Nonislet cell tumor hypoglycemia (NICTH) resulting from the hypersecretion of IGF-II by a number of different types of mesenchymal tumors has been reported by numerous authors (1). This issue of JCEM contains the first report of a woman with recurrent hypoglycemia resulting from the hypersecretion of IGF-I by an undifferentiated lung carcinoma (2). RIA of this patient’s serum demonstrated only a modest increase in total IGF-I but a 10-fold increase in free IGF-I. Measurements of free and total IGF-II were normal. After filtration through a sizing gel, the IGF-I present in the patient’s serum eluted in the position similar to the IGF-I present in normal serum. Hypoglycemic symptoms were controlled first by treatment with corticosteroids and GH and subsequently by chemotherapy of her tumor.

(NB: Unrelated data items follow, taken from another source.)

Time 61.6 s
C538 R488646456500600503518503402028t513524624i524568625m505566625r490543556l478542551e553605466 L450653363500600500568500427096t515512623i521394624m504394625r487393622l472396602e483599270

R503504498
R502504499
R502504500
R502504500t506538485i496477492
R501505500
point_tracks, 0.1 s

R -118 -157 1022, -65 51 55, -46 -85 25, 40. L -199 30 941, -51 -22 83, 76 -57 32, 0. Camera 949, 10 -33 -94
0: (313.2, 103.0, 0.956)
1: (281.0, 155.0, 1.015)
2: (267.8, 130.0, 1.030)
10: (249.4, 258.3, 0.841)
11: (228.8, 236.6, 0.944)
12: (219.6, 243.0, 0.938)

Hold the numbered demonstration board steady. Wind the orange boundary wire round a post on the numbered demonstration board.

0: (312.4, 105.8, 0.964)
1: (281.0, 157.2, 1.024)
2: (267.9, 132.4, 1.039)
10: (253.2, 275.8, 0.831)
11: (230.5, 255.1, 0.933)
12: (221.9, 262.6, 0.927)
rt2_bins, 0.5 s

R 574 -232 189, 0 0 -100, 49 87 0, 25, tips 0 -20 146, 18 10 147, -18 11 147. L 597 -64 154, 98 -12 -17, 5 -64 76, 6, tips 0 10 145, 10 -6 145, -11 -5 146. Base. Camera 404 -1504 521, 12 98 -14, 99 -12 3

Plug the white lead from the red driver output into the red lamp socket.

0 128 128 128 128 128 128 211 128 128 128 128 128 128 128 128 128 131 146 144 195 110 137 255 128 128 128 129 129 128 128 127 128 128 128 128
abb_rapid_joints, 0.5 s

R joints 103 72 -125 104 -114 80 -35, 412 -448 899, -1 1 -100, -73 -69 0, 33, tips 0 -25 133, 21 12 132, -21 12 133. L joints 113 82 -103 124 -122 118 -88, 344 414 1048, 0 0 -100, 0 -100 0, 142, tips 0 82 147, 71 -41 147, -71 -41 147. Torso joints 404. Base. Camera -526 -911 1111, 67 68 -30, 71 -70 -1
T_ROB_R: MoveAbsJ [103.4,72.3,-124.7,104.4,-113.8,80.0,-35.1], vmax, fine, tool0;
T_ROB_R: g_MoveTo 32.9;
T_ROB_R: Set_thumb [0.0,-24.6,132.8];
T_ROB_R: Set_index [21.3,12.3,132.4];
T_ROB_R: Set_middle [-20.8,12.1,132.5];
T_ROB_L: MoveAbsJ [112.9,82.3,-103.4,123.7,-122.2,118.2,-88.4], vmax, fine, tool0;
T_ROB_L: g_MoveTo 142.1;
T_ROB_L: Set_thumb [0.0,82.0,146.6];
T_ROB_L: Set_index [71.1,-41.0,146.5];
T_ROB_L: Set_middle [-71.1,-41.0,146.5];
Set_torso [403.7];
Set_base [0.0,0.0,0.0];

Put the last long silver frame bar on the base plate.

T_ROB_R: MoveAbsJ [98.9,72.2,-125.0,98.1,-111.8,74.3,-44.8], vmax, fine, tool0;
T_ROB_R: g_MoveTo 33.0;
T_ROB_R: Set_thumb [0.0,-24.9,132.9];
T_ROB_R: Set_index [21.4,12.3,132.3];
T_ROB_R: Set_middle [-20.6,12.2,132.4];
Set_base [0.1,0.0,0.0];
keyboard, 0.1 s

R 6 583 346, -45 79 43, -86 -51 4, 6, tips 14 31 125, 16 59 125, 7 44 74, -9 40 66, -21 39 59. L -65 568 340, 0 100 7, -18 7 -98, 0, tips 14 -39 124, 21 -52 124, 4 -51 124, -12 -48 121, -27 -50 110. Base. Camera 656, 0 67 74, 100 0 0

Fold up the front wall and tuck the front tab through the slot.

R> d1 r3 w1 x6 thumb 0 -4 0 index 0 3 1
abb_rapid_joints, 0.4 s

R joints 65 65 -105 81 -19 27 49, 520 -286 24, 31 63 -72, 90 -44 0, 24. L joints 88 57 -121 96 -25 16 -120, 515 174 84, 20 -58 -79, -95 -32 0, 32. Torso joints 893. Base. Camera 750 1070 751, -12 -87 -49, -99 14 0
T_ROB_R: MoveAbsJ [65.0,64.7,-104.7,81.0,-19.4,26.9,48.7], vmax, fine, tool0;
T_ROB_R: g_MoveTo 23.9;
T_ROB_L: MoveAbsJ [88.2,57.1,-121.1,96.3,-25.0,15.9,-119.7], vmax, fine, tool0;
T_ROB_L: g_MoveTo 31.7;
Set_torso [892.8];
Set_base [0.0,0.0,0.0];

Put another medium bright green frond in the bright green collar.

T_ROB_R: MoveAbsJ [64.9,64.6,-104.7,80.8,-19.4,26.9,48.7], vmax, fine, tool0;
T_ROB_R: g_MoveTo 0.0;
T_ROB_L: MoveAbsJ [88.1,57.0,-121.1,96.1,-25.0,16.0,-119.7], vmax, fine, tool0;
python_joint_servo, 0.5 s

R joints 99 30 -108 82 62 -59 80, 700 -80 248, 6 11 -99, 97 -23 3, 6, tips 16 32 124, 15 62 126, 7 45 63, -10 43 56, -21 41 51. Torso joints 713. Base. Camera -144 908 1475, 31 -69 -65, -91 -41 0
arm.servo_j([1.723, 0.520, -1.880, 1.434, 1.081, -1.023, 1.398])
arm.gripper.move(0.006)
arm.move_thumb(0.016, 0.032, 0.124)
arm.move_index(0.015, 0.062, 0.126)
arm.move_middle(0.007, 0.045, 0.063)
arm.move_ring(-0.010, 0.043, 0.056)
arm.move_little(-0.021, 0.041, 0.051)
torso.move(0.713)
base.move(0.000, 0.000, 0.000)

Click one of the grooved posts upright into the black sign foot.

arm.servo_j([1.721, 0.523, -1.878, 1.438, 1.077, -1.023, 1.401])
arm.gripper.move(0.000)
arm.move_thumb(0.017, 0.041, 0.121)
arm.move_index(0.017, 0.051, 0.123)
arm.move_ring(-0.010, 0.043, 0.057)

The uniform molecular size of IGF-I observed in this patient’s serum differs remarkably with the heterogeneity of IGF-II-related peptides in the sera of patients with NICTH with large mesenchymal tumors (3). Most of these peptides in the serum of these patients retain the first 21 amino acids of the E domain of pro-IGF-II. Normally, this E-21 of pro-IGF-II is glycosylated (4). This may be a targeting signal for subsequent cleavage of the 21-amino-acid E domain peptide. Therefore, deficient glycosylation of IGF-II E may contribute to the size heterogeneity observed in IGF-II associated with NICTH.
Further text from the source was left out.